A quanto dicono i genitori, infatti, le aggressioni sarebbero sistematiche e molto pesanti: “Un’altra volta, quella forse più grave, Sempre gli stessi compagni, hanno cercato di inserirgli dei pennarelli nel fondoschiena. Lui si è ribellato brandendo un righello e, mentre uno cercava di strozzarlo, questo si è rotto. Ma all’arrivo delle maestre, hanno deciso di punire solo nostro figlio, cioè la vittima, per il righello rotto. Perché, ascoltando le testimonianze degli altri alunni, tutti si erano coalizzati per dare la colpa a lui”.
La legge del “branco”, insomma, spietata e priva di empatia.

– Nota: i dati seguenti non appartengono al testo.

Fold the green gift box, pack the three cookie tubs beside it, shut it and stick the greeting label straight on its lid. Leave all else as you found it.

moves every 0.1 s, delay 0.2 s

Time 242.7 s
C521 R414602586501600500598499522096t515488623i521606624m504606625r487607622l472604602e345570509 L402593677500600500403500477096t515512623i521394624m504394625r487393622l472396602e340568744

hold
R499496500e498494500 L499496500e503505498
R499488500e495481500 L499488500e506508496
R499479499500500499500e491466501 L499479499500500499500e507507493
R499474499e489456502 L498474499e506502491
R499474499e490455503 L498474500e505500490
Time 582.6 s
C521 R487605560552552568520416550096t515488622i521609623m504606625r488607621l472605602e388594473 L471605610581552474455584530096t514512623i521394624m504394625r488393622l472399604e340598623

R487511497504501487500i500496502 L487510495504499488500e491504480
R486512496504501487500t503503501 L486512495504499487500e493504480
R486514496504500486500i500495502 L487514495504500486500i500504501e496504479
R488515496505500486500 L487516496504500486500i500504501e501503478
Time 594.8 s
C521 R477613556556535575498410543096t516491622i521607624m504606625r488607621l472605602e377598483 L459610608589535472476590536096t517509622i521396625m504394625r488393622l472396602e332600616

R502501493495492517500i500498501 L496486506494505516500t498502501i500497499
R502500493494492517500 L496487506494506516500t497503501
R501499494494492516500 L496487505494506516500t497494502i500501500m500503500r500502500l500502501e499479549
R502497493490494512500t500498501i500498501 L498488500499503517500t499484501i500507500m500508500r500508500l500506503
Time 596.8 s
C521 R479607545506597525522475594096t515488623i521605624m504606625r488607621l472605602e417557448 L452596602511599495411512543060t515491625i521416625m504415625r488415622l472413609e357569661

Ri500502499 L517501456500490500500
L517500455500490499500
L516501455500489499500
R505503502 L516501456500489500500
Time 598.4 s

E’ a seguito di storie del genere, che il piccolo ha iniziato a raccontare a casa, che i genitori si sono attivati. Prima hanno chiesto spiegazioni alle insegnanti, che pare abbiano minimizzato, e in seguito alla preside. Sforzi che, non solo non hanno portato a nulla ma che, anzi, sembrano aver fatto emergere una realtà sconsolante: “Non avete pensato di cambiare scuola?”, gli avrebbe domandato la responsabile dell’istituto, senza dar loro altre rassicurazioni o alternative. “Ci abbiamo pensato – hanno ammesso – ma paradossalmente, quando abbiamo fatto richiesta, si sono rifiutati di accoglierla”.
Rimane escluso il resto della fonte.